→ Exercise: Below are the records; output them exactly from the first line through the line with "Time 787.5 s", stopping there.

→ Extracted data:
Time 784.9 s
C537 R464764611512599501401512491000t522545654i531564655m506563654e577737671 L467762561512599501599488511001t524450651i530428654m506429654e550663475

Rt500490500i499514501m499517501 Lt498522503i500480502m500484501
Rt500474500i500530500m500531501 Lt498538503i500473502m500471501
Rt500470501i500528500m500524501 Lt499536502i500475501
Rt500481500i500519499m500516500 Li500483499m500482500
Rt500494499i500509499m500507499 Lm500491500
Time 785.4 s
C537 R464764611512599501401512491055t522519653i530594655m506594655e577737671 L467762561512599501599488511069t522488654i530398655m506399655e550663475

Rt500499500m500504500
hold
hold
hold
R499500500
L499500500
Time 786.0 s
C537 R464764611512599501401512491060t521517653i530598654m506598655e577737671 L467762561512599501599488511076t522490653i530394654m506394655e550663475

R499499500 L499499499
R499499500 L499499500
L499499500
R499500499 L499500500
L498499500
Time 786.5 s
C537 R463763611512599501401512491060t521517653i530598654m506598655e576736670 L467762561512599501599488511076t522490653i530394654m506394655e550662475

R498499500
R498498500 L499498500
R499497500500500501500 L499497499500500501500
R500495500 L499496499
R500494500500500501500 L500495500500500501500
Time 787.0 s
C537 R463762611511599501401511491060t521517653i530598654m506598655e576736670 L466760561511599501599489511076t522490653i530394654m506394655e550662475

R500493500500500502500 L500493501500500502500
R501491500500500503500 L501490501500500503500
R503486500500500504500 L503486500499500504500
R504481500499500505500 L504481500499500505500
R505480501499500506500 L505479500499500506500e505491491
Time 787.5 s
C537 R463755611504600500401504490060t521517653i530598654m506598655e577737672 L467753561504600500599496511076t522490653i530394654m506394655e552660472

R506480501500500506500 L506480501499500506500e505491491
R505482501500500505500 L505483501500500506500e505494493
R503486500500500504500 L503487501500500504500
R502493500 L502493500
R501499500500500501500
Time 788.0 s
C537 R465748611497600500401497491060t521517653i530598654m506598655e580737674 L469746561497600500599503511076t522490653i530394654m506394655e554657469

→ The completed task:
Time 784.9 s
C537 R464764611512599501401512491000t522545654i531564655m506563654e577737671 L467762561512599501599488511001t524450651i530428654m506429654e550663475

Rt500490500i499514501m499517501 Lt498522503i500480502m500484501
Rt500474500i500530500m500531501 Lt498538503i500473502m500471501
Rt500470501i500528500m500524501 Lt499536502i500475501
Rt500481500i500519499m500516500 Li500483499m500482500
Rt500494499i500509499m500507499 Lm500491500
Time 785.4 s
C537 R464764611512599501401512491055t522519653i530594655m506594655e577737671 L467762561512599501599488511069t522488654i530398655m506399655e550663475

Rt500499500m500504500
hold
hold
hold
R499500500
L499500500
Time 786.0 s
C537 R464764611512599501401512491060t521517653i530598654m506598655e577737671 L467762561512599501599488511076t522490653i530394654m506394655e550663475

R499499500 L499499499
R499499500 L499499500
L499499500
R499500499 L499500500
L498499500
Time 786.5 s
C537 R463763611512599501401512491060t521517653i530598654m506598655e576736670 L467762561512599501599488511076t522490653i530394654m506394655e550662475

R498499500
R498498500 L499498500
R499497500500500501500 L499497499500500501500
R500495500 L499496499
R500494500500500501500 L500495500500500501500
Time 787.0 s
C537 R463762611511599501401511491060t521517653i530598654m506598655e576736670 L466760561511599501599489511076t522490653i530394654m506394655e550662475

R500493500500500502500 L500493501500500502500
R501491500500500503500 L501490501500500503500
R503486500500500504500 L503486500499500504500
R504481500499500505500 L504481500499500505500
R505480501499500506500 L505479500499500506500e505491491
Time 787.5 s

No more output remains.